El protagonista de Changó, el gran putas no es un sujeto, como en la Divina comedia de Dante, ni una familia, como en Cien años de soledad de García Márquez, sino que es una pluralidad de civilizaciones: la africana, la española y la americana. Zapata Olivella le dedica más tiempo, espacio y atención a los eventos y protagonistas afros, justamente porque estos han sido «alienados» la mayoría de las veces. Él nunca olvida a las otras culturas copartícipes de la aventura mestiza en el continente vasconceliano de la Quinta raza: América.

Los sujetos que participan en Changó no están alienados, porque el autor de la novela no lo está. Olivella presenta al afro como un creador, ya esté en África, en el Caribe, en Brasil, en Colombia, en Estados Unidos o en cualquier parte del globo. Él utiliza el lenguaje oral y la filosofía muntu de esos supuestos «salvajes» para recuperar la memoria y el tiempo de la colonización africana, tal cual ella es, sin prejuicios, ni ficción, ni imaginación alguna. He aquí el contenido histórico-sociológico de la obra. Changó parte de hechos para construir ficciones, lo que es posible porque siempre y detrás de toda acción humana está un ancestro o un oricha protector. Realismo y metafísica coexisten en el sentido en que los héroes, líderes e intelectuales afros (Chaka Zulú, Gunga Zumbi, Nat Turner, Malcolm X, Du Bois, Benkos Biohó, Agne Brown) sí existieron, pero ninguno de ellos hubiera sido nada sin la coraza de un ancestro protector. En el lenguaje del cristianismo, el ancestro protector sería como el ángel de la guarda que no desampara a los fieles, tal como dice Manuel Zapata Olivella en Changó: «¡Elegba, dirige bien nuestros pasos, que no nos falte tu sombra protectora!».
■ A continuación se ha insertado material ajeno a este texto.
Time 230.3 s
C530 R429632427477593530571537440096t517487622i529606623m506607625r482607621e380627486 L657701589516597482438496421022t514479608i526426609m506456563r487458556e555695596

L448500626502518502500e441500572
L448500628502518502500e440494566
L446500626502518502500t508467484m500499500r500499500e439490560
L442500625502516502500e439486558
Aunque en el pasado se ha escrito una literatura variada sobre la cuestión afro (Amado, Carpentier, Asturias), la originalidad de Zapata Olivella es que solo él ha narrado la hazaña de los miles de millones de africanos que salieron forzosamente de su continente en diáspora por el mundo. Alejo Carpentier es ciego, aunque sigue viendo a sus personajes, imbuidos de prejuicios y hechicerías, cuando ello era parte de su «realismo mítico». Zapata Olivella, creo, dirige su obra hacia aquellos que la historia nunca ha dejado hablar: los analfabetos, los que nunca han ido a la academia, los desheredados de América, los colonizados de África y del mundo. Changó recobra la identidad del ser humano mestizo, esté donde esté, ya sea a través del lenguaje, de la religión o de la etnia; el mestizaje está más allá del color, porque lo que importa es el hombre en su dimensión cósmica, y este aspecto va más allá de los esquematismos del color, de la segregación y de los prejuicios.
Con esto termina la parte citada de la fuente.